В наше время литургия переживает бурное возрождение, и многим это кажется необъяснимым. А причина заключается в распространении новой электронной технологии и создании ею «электрического пространства», обладающего устным по своей сущности характером. Сегодня в пресвитерианстве и во многих других сектах мы наблюдаем активизацию движения «высокой церкви». Только индивидуальные и визуальные аспекты поклонения уже не кажутся удовлетворительными. Но вернемся к цели нашего исследования, которая в данном случае состоит в том, чтобы объяснить сильнейшую тенденцию к визуализации невизуального в период, непосредственно предшествующий появлению книгопечатания. В католическом мире наметилось движение в сторону сегментации и сентиментальности. Буйе пишет (р.16): «было принято считать, что смысл мессы заключается в том, чтобы воспроизводить страсти [Христовы] миметически, и каждый эпизод мессы должен соотноситься с каким-то эпизодом страстей. Например, переход священника от южной части алтаря к северной соответствует пути Христа от Пилата к Ироду…»

Очевидно, что в отправлении литургии проявилась та же тенденция к кинематографической реконструкции посредством визуальной сегментации, которую мы уже видели в «Осени средневековья» Хейзинги и в голливудском декорировании античности итальянскими герцогами. Сегментация же в данном случае означает сентиментальность. Изоляция способности видения быстро привела к изоляции одной эмоции от другой, в чем и заключается суть сентиментальности. «Натянутость» — так сегодня принято называть дурной вид сентиментальности в случаях, где происходит анестезия конвенционально уместных в той или иной ситуации чувств. И напротив, нормальное взаимодействие эмоций связано с синестезией, или взаимодействием, чувств. Поэтому Хейзинга совершенно прав, когда, приступая к истории позднего средневековья, описывает его как период неистовости и упадка эмоциональной жизни и в равной мере как период интенсивной визуальности. Итак, в связи с разделением чувств следует говорить о чувственности, а в связи с разделением эмоций — о сентиментальности. Хотя Буйе не рассматривает вопрос о влиянии книгопечатания на формирование чувственной организации Ренессанса, его книга — неоценимый помощник исследователя Гутенберговой революции. По его словам (р.6), это время «было устремлено не к сверхъестественному, а к сверхчеловеческому, как о том свидетельствуют полотна Микеланджело. Оно влеклось не просто к возвышенному, но к чрезмерному. Вспомним статуи св. Иоанна с их истерической жестикуляцией и гробницу Александра VII в соборе св. Петра».

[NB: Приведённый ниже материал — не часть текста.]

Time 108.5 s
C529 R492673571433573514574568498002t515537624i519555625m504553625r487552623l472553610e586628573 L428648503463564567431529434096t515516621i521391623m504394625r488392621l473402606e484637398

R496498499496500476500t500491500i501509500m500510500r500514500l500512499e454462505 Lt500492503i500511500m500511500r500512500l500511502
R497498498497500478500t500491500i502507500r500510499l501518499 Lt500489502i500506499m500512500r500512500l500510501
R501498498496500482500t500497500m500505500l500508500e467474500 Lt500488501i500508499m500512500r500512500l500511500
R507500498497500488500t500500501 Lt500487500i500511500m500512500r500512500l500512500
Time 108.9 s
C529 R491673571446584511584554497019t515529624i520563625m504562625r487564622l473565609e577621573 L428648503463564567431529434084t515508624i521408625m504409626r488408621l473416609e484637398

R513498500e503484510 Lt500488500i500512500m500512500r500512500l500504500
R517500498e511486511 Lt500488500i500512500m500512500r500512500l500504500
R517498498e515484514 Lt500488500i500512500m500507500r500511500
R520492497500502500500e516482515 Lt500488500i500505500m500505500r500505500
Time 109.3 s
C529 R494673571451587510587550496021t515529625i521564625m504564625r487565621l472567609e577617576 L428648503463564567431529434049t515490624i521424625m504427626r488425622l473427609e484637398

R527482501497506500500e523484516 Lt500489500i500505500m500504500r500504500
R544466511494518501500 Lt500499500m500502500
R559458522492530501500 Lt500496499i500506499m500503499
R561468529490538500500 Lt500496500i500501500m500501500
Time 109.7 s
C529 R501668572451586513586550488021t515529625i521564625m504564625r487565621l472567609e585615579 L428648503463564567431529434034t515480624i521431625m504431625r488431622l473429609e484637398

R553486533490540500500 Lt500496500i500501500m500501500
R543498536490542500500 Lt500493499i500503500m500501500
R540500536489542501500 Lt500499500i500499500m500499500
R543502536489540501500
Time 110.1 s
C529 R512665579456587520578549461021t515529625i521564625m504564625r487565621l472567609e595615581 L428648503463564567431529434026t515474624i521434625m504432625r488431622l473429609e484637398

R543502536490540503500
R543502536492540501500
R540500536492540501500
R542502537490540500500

Книгопечатание как непосредственное технологическое расширение человека наделило его беспрецедентными силами и возможностями. В визуальном отношении печатный текст означает гораздо более «высокую разрешимость», чем рукописный. Он относится к, так сказать, очень «горячим» средствам коммуникации и появляется в мире, который на протяжении тысячелетий имел дело с «холодными» средствами коммуникации. Подобным же образом наши «грохочущие двадцатые» столкнулись с другими горячими средствами коммуникации, такими как кино и радио. С появлением книгопечатания Европа вступила в первый период эпохи потребления, ибо печатный текст — это не просто товар, он дал человеку принцип систематической линейности, ставший основой для организации всех других видов деятельности. Он показал людям, как создавать рынки и национальные армии. Книгопечатание как горячее средство коммуникации позволило людям впервые увидеть язык, на котором они говорят, и тем самым визуализировать свое национальное единство посредством единства языкового: «Мы — те, кто говорим на языке Шекспира, — должны стать свободными или умереть». С национализмом гомогенных носителей английского или французского языка неразрывно связан и индивидуализм, о чем речь впереди. Визуально однородная масса состоит из индивидов в совершенно новом субъективном смысле. Буйе указывает (р.17) на средневековый переход от объективного к субъективному благочестию: «Эта тенденция идет рука об руку с другой: единство с Богом все более начинает мыслиться не в плане всей церкви, а в плане индивидуальной души».